Chris Barrett

Stephen B. & Janice G. Ashley Professor of Applied Economics and Management

Overview

Chris Barrett is Stephen B. and Janice G. Ashley Professor of Applied Economics and Management, and an International Professor of Agriculture, all at the Charles H. Dyson School of Applied Economics and Management, as well as a Professor in the Jeb E. Brooks School of Public Policy and a Senior Faculty Fellow of the Cornell Atkinson Center for Sustainability, all at Cornell University. He has won several university, national and international awards for teaching, research and public outreach, and is an elected Member of the National Academy of Sciences, and Fellow of American Association for the Advancement of Science, the Agricultural and Applied Economics Association, and the African Association of Agricultural Economists.

Research Focus

In this world of plenty, almost half the world's 7+ billion people live on $2/day or less. More than half suffer malnutrition due to insufficient intake of calories, protein or critical micronutrients such as vitamin A, iodine and iron, or from obesity. More than one child in five lives in extreme poverty. While failing to provide for the most essential needs of a share of humankind, we also overexploit the natural resources on which future generations' well-being fundamentally depends.
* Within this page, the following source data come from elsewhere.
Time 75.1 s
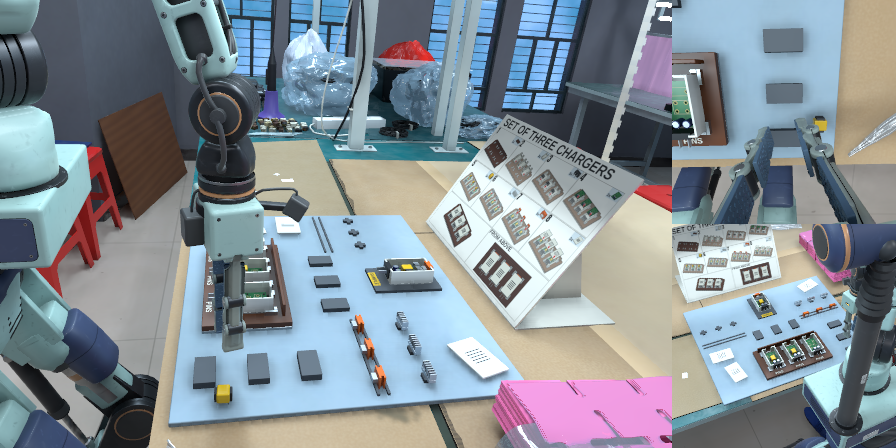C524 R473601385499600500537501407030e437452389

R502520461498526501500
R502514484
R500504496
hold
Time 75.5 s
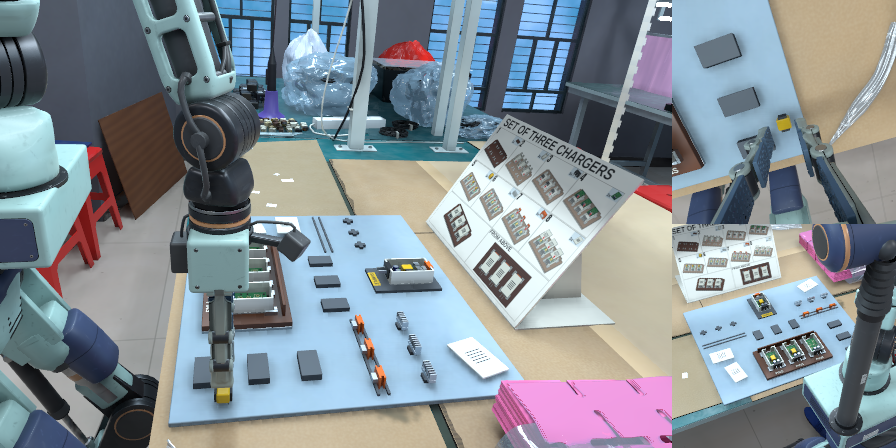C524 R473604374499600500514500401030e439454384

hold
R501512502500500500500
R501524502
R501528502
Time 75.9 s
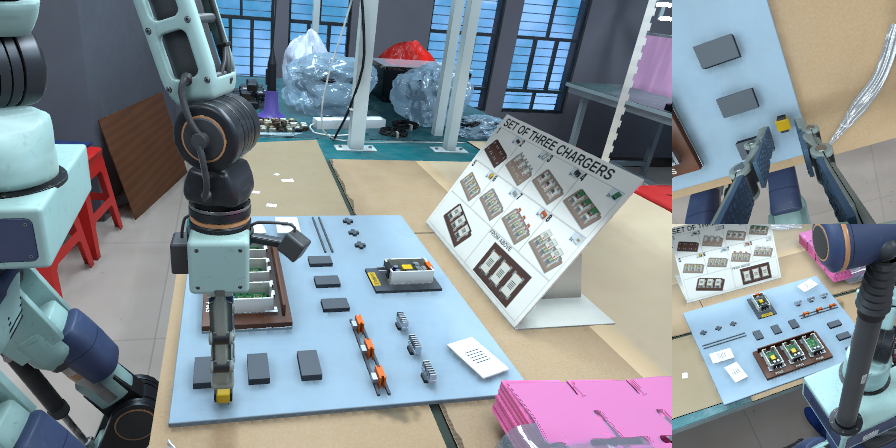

My research, teaching and outreach explore why unnecessary injustice continues to disfigure the richest, most technologically advanced societies in history and what individuals and institutions can do to improve matters. There are three basic, interrelated thrusts to my work. The first concerns improving our understanding of the drivers of poverty and food insecurity, and how private and public policy can facilitate desirable structural transformation in low-income societies. The second considers issues of individual and market behavior under risk and uncertainty and how those can cause or prolong unnecessary human suffering. The third revolves around the interrelationship between poverty, food insecurity and environmental stress. These topics necessarily cross disciplinary lines, drawing me into stimulating interdisciplinary work with natural scientists and non-economist social scientists, from whom my students and I learn much.